My HD Youtube banner loses quality when uploaded on Youtube

F3q

New Member
I just recently created a new banner for my new channel and saved it in HD. However, when I upload it as my channel art on Youtube, it loses quality. On the device previews, the image looks high quality, but ends up losing quality when it's up. I could really appreciate some help.
 
Youtube is going to compress/optimize the image but that shouldn't make much of a difference. Are you sure the image is large enough/the proper size and not getting resized/blown up, which would make it look blurry/fuzzy?
FWIW when i look at your channel the image that's there now looks great on my iPad.
 
Youtube is going to compress/optimize the image but that shouldn't make much of a difference. Are you sure the image is large enough/the proper size and not getting resized/blown up, which would make it look blurry/fuzzy?

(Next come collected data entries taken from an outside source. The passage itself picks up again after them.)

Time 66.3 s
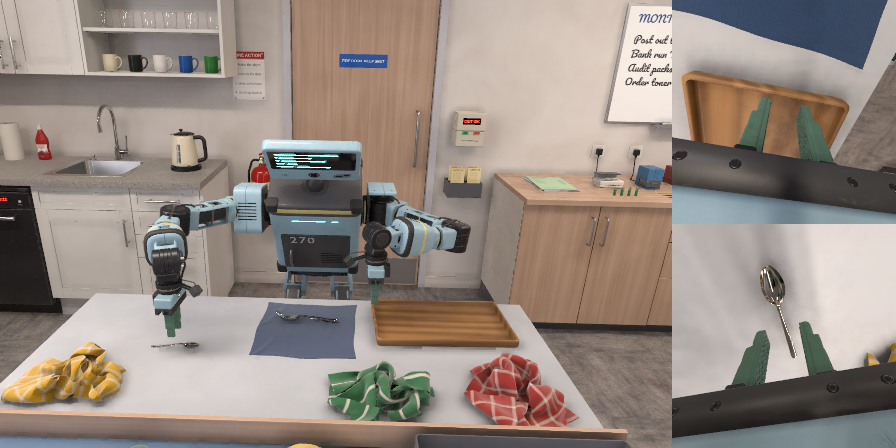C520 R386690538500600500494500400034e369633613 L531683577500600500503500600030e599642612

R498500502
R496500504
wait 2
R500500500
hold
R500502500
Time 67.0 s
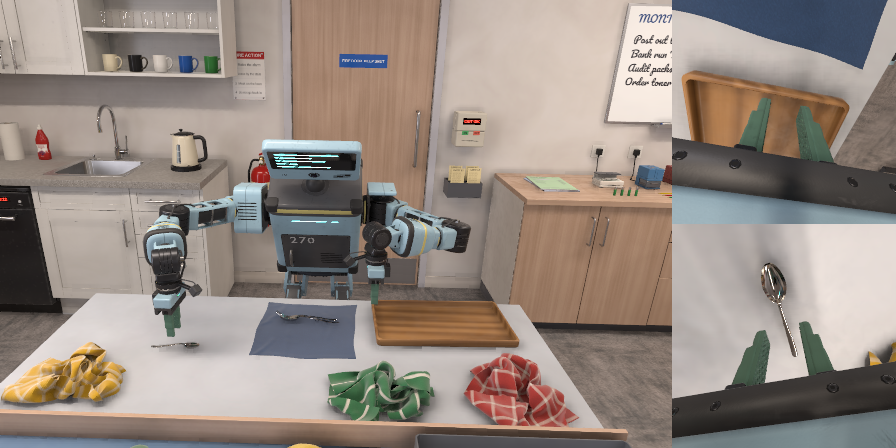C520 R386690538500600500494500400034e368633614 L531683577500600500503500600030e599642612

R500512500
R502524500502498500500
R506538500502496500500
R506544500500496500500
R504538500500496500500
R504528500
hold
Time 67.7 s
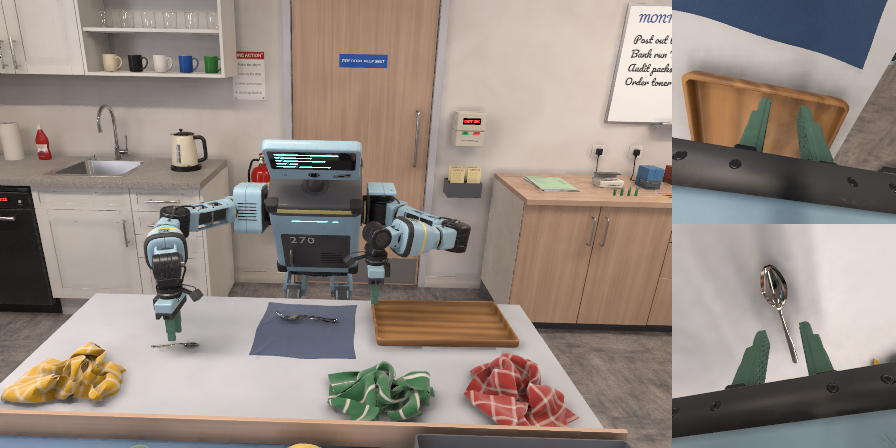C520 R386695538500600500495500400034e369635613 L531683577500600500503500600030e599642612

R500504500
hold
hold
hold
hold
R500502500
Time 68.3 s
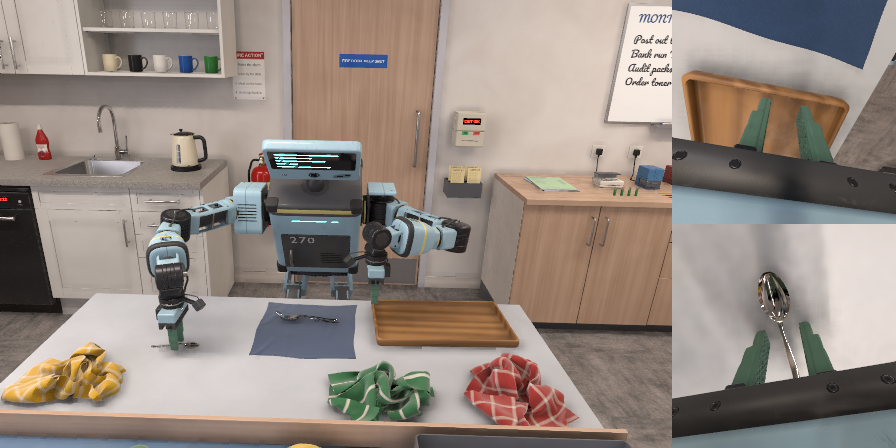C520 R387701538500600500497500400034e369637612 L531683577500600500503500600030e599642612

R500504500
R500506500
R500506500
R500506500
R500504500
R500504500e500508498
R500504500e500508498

FWIW when i look at your channel the image that's there now looks great on my iPad.
Yes, the banner is the appropriate size for Youtube's requirement
 
Like i said, YT will compress it, but i dont think that's usually noticeable. You dont really have any control when uploading the image, so assuming there is no issue with the image, there isnt much you can do.
 
Like i said, YT will compress it, but i dont think that's usually noticeable. You dont really have any control when uploading the image, so assuming there is no issue with the image, there isnt much you can do.

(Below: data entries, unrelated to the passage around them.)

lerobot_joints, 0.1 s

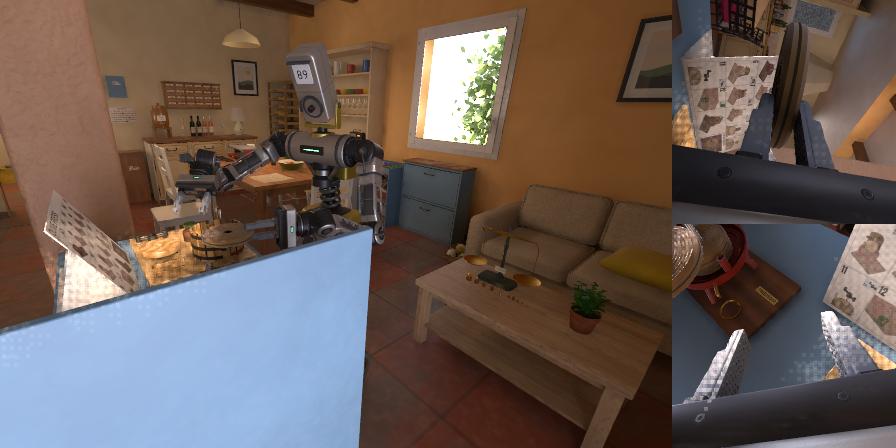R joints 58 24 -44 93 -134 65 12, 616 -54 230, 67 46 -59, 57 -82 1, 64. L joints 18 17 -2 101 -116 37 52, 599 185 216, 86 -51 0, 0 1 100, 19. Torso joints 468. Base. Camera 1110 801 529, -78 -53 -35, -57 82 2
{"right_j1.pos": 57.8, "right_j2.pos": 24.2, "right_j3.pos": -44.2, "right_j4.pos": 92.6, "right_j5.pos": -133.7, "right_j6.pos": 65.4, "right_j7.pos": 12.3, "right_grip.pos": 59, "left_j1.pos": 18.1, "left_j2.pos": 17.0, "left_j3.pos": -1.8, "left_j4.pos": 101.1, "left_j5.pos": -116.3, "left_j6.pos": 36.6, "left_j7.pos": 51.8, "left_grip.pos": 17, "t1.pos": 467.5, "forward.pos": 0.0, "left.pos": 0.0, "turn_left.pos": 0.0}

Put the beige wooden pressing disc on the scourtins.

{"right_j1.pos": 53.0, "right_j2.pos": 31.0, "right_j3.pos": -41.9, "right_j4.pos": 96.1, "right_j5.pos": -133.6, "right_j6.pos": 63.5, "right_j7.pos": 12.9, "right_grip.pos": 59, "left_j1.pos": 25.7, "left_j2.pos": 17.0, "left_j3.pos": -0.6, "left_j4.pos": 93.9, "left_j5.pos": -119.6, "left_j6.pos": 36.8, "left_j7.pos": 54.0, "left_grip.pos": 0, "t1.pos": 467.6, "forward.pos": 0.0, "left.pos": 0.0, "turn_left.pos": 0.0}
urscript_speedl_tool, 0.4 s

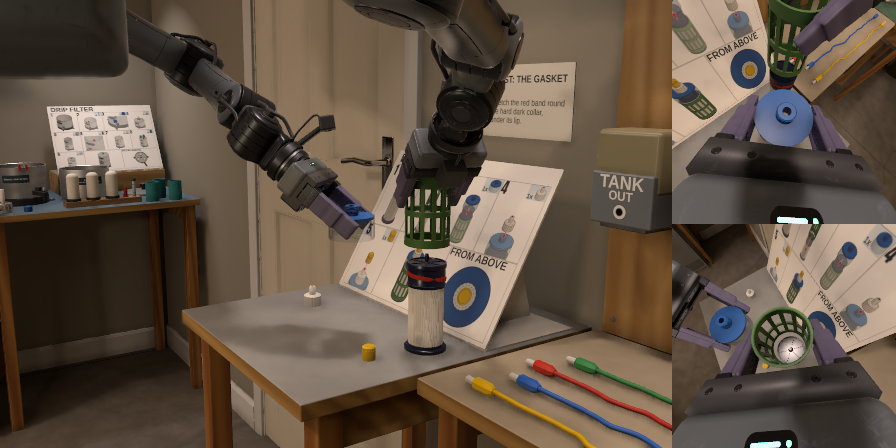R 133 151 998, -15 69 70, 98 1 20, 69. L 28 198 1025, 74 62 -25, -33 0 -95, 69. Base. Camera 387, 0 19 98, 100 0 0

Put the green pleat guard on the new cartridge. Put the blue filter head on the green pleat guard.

Alright, it's pisses me off that it won't be the way I want it to be. Thanks for the support
 
Hi.
Have you tried using pixlr to create a banner. I searched around and ended up using it to make my banner and it turned out great. Perhaps if you used it, you could get your banner uploaded with great quality
 
As a web developer myself I find that I need to explain this to you a bit further, everything that you upload to the internet will always be compressed on any site unless it's a self storage site like google drive or onedrive etc. The reason for this initially was to let service providers save on storage, but now with storage being so cheap it doesn't really matter. The new reason for compression is website loading speed. If everyone had a 25MB youtube banner, can you imagine how long that would take to load whenever someone on a slower wifi connection went to that channel? When you download a 25MB program installer, it probably doesn't download instantly, it may only take a second or so, but if you added that time to simply loading a webpage than you certainly would notice it. Not to mention if people had to cache these images on their computers they would run out of cache space really fast. Catch my drift?